A teachers’ union leader has accused the Education Bureau of failing to respect the views of the schools on the BCA, views which are based on their professional expertise. There is nothing wrong with monitoring students, but the BCA is not the right way to go about it, because it will still lead to them being subjected to drilling.
It is not just school heads who complained about TSA and now BCA, teachers and parents have also expressed their opposition to these assessments. The drilling that results from them puts primary students under a lot of pressure. The bureau is failing to focus on the needs of these primary students.
The high suicide rate among students illustrates the need for the government to change the education system.
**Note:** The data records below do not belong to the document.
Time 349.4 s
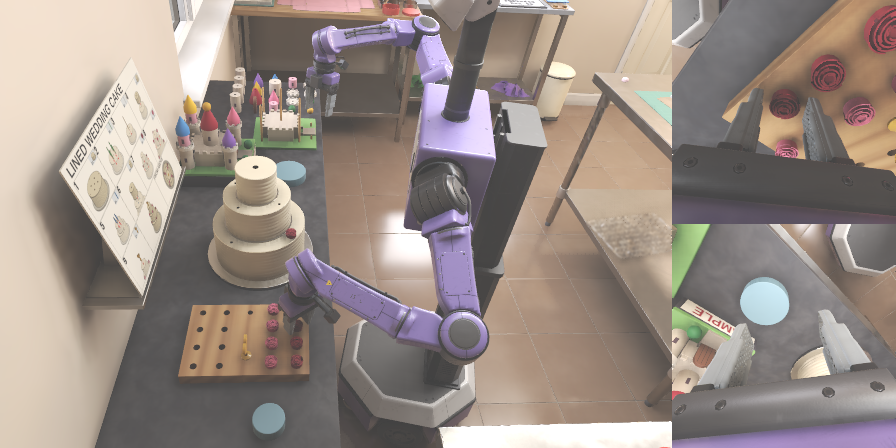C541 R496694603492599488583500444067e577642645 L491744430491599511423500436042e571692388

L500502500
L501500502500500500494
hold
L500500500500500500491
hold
It needs to find the right way to help students improve.
Yumi So, Yau Yat Cheun
Green groups must heed housing woes
Hong Kong’s housing problems are getting worse and it is difficult to see how they can be eased, given the shortage of suitable land and the policies of the government.
So many citizens cannot afford a mortgage and are forced to pay high rents.
The administration has to find ways to build more housing, including thinking of new reclamation work, even though this could damage some marine ecosystems. The government’s priority should be to improve the livelihood of Hongkongers.
There have also been calls to build flats on some areas of country parks, and environmental protection groups have spoken out against this.
However, these organisations should recognise the city’s desperate need for more homes and how having enough flats is linked to the future development of Hong Kong.
We need, as a society, to look at all the issues connected with housing policies and try to find a solution.
Jordan Chan Wai-tsun, Hang Hau
Recycling plan better than waste charge
Hong Kong generates an enormous volume of refuse every day, which is why the government has proposed a charge for municipal solid waste.
Critics say this will place a financial burden on low-income and middle-class families, and could therefore end up being counterproductive.
It would have been far better to introduce a comprehensive recycling programme instead of this charge. Surely the government’s primary aim is to reduce volumes of waste at source, rather than introducing a scheme that earns it revenue.
Many citizens complain about current recycling policies, saying that the recycling bins around the city and in housing estates are often misused. For example, some cleaners throw all rubbish together, including the contents of recycling bins, and it all ends up in our landfills.
The government has to come up with a better plan than this proposed waste levy.